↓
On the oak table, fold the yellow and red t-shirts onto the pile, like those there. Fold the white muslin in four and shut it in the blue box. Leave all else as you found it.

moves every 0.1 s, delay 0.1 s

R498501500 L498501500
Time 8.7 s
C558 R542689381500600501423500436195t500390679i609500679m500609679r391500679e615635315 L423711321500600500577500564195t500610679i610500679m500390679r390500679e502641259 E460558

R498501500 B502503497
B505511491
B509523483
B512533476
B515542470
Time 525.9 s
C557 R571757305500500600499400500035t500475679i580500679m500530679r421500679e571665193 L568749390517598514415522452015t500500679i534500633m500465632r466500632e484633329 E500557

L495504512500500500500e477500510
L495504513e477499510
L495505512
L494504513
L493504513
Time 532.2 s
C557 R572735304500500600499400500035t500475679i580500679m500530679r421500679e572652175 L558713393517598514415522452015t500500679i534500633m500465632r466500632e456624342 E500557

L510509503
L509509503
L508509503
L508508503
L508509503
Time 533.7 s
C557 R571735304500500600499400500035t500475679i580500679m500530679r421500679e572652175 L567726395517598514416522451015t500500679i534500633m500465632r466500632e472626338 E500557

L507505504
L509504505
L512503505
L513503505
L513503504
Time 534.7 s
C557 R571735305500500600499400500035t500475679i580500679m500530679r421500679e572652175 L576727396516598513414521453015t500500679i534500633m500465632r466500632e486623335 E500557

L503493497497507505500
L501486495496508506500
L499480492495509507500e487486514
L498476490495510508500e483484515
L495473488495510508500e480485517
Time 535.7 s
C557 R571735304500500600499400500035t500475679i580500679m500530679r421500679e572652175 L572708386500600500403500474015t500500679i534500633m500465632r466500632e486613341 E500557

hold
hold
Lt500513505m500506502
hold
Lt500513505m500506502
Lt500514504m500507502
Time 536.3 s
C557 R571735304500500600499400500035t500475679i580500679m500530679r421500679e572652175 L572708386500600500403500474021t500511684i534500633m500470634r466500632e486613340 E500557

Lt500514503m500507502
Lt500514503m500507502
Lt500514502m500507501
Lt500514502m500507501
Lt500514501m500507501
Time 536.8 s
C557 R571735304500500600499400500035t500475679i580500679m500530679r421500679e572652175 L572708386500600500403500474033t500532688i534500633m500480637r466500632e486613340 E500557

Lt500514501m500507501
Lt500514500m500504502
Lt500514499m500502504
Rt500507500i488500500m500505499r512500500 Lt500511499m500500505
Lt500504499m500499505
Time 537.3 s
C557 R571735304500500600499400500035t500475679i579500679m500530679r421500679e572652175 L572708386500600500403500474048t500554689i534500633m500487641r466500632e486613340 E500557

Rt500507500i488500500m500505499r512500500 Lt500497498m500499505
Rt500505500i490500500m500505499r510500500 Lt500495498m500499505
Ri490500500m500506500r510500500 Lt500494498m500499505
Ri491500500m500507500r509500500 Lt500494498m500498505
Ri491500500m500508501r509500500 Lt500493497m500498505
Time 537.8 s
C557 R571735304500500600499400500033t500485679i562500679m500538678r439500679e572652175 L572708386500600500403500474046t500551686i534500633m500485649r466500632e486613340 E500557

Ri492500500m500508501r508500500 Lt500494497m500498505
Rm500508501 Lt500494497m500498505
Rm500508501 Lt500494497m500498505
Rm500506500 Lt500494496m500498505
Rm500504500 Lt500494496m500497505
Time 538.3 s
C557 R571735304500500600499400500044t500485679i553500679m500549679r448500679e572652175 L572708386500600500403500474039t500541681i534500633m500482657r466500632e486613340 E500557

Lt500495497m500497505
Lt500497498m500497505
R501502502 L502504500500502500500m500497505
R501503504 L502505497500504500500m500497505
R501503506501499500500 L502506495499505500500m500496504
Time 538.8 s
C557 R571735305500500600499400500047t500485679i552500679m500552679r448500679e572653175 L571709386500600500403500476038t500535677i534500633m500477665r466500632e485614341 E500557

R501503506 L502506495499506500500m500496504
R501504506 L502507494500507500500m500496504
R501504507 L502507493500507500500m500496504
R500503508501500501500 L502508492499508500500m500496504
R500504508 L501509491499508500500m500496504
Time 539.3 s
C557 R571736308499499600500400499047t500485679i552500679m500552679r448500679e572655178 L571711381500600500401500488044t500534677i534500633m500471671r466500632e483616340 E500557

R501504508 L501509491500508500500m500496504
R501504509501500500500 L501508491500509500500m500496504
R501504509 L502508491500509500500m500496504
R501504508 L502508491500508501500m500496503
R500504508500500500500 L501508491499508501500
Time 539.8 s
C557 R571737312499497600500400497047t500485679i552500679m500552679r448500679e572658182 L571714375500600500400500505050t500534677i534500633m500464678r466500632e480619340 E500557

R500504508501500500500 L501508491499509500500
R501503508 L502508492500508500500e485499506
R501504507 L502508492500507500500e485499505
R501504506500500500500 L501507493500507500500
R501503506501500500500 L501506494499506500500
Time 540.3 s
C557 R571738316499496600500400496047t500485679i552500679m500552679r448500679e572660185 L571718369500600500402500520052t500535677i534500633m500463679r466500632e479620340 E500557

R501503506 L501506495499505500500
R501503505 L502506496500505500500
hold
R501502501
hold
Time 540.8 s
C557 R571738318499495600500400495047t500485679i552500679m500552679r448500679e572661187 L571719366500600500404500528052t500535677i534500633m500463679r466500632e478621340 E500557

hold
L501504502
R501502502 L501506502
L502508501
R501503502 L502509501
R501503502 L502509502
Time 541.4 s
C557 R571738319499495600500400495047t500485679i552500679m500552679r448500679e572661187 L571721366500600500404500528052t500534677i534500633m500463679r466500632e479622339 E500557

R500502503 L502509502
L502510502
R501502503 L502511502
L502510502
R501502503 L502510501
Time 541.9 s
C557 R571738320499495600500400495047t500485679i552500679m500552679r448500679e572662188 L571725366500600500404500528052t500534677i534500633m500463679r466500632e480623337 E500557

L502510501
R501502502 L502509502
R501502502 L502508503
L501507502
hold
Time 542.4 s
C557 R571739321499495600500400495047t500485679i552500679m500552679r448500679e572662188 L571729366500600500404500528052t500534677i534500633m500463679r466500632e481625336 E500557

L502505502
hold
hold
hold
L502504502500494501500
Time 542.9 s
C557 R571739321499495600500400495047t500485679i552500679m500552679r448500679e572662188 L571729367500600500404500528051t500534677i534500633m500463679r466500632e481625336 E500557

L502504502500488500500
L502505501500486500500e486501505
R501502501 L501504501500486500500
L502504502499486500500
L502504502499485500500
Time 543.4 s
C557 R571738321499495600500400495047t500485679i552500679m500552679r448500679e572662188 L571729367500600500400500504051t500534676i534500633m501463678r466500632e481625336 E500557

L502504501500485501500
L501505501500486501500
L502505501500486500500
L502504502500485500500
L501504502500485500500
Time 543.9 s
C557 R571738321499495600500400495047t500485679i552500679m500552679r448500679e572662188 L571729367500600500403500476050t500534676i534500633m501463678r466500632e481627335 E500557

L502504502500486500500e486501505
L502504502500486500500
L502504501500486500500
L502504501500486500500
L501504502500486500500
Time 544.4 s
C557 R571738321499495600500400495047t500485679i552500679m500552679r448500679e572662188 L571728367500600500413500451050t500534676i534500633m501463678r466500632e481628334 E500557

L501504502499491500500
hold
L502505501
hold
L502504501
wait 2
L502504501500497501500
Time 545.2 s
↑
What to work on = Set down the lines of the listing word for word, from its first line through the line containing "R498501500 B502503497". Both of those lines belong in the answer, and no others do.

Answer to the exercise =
On the oak table, fold the yellow and red t-shirts onto the pile, like those there. Fold the white muslin in four and shut it in the blue box. Leave all else as you found it.

moves every 0.1 s, delay 0.1 s

R498501500 L498501500
Time 8.7 s
C558 R542689381500600501423500436195t500390679i609500679m500609679r391500679e615635315 L423711321500600500577500564195t500610679i610500679m500390679r390500679e502641259 E460558

R498501500 B502503497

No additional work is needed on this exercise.